You can also embed `main.qml` into a Qt Quick Application project and expose C++ integrations for live data later.
## Component library
- Shared QML components live under `frontends/qt6/qmllib/MetaBuilder`.
- Import them via `import "qmllib/MetaBuilder" as MetaBuilder` and reuse `MetaBuilder.NavBar`, `MetaBuilder.HeroSection`, `MetaBuilder.FeatureCard`, `MetaBuilder.StatusCard`, and `MetaBuilder.ContactForm` to keep future pages consistent.
## Material UI rendition
- Material-inspired components live under `frontends/qt6/qmllib/Material` and provide palette tokens plus buttons, cards, text fields, chips, and sample layouts.
- Import them with `import "qmllib/Material" as Material` and reference `Material.MaterialButton`, `Material.MaterialCard`, `Material.MaterialTextField`, `Material.MaterialChip`, and the singleton palette `Material.MaterialPalette`.
- Use `Material.MaterialSurface` and `Material.MaterialDivider` to group controls with Material elevation, spacing, and dividers.
- `Material.MaterialButton` now supports icon sources and a built-in ripple animation so interactions feel tactile.
- Material badges live in `Material.MaterialBadge` for lightweight status chips (accented, dense, or outlined).
- `Material.MaterialBadge` also accepts `iconSource` so you can anchor a micro icon beside the label.
- Preview the Material view with `qmlscene frontends/qt6/MaterialLanding.qml` or embed it into your Qt Quick application to reuse the tokens and components across other screens.
- Consult `frontends/qt6/MaterialMapping.md` for a 1:1 mapping between the Material UI components used in `frontends/nextjs` and their QML counterparts (including notes on planned wrappers).
- New components (Alert, Dialog, Snackbar, IconButton, Circular/Linear progress indicators, Skeleton, Switch) now live in the Material library so the Qt6 interface can reuse key UX patterns directly from the mapping guide.
- App bar, avatar, typography, link, and paper helpers also live inside `qmllib/Material` so you can scaffold navigation, typography, and layout sections without dropping into raw QtQuick primitives. `Material.MaterialAppBar` and `Material.MaterialToolbar` mimic the MUI AppBar/Toolbar pairing, while `Material.MaterialAvatar`, `Material.MaterialTypography`, `Material.MaterialLink`, and `Material.MaterialPaper` cover the display/style layer.
- `Material.MaterialBox` adds a lightweight column container with consistent spacing, rounding, and default margins so you can reuse it anywhere a Material `Box` or `Container` would be needed.
- The Storybook clone in `frontends/qt6/Storybook.qml` showcases the Material components together, supports interactive knobs, and lets designers preview buttons, grids, dialogs, and more in one place.
- `PackageManager.qml` mimics an Ubuntu Store experience: browse repositories, inspect package metadata, and install/uninstall without exposing raw archives.

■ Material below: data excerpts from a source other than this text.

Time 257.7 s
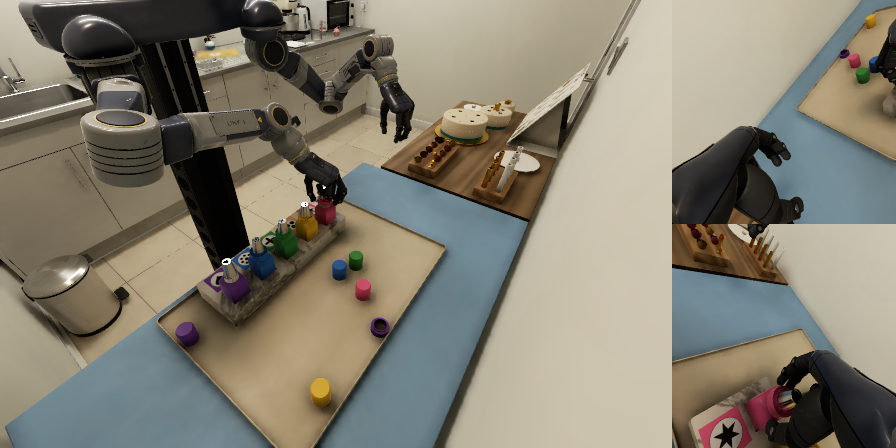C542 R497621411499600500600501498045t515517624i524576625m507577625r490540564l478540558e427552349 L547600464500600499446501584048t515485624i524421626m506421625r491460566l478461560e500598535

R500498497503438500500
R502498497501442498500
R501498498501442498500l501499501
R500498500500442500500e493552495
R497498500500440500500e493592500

It is published as the `package-manager` package so the manager itself can be installed just like any other view.
- Add more packages via JSON manifests under `frontends/qt6/packages/` (e.g., `music_player`, `watchtower`, `escape_room`) to keep the catalog lively and expressive.

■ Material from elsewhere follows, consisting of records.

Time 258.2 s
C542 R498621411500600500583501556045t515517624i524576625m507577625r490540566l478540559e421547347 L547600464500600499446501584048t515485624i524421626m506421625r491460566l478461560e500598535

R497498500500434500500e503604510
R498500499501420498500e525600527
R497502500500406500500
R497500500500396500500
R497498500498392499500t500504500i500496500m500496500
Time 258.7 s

- Procedural MOD assets live under `frontends/qt6/assets/audio`; run `python3 scripts/generate_mod.py` to regenerate the Retro Games theme whenever you want a fresh tracker placeholder.
- SVG logos for each package live in `frontends/qt6/assets/svg` so you can render branded icons across the Package Manager, Storybook, and other shells.

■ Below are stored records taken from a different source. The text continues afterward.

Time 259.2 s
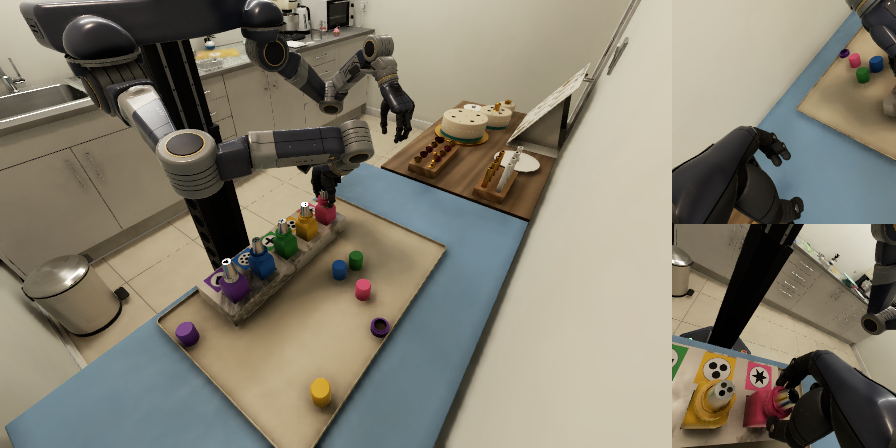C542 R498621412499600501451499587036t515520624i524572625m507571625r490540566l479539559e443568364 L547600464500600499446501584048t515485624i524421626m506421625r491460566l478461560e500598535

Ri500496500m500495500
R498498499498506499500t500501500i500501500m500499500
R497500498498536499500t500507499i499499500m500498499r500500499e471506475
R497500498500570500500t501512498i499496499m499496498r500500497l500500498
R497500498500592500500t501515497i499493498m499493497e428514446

- `ModPlayerPanel.qml` (used inside `Storybook.qml`) calls the new C++ `ModPlayer` interface, which depends on `libopenmpt` (now provided through `conan`); you can replay `assets/audio/retro-gaming.mod` via this player and extend it with bespoke trackers.
- Sample package manifests live in `frontends/qt6/packages/`; they describe dependencies (e.g., `frontpage`, `storybook`, `god_panel`, `supergod_panel`, `forum`, etc.) so the new package manager has context for repo metadata and install flows.
- The library now also exposes `Material.MaterialGrid`, `Material.MaterialAccordion`, `Material.MaterialCollapse`, `Material.MaterialCheckbox`, `Material.MaterialMenu`, and `Material.MaterialPopover`, plus `Material.MaterialMenuProps`, `Material.MaterialPopoverProps`, and `Material.MaterialDividerProps` to mirror the remaining MUI helpers.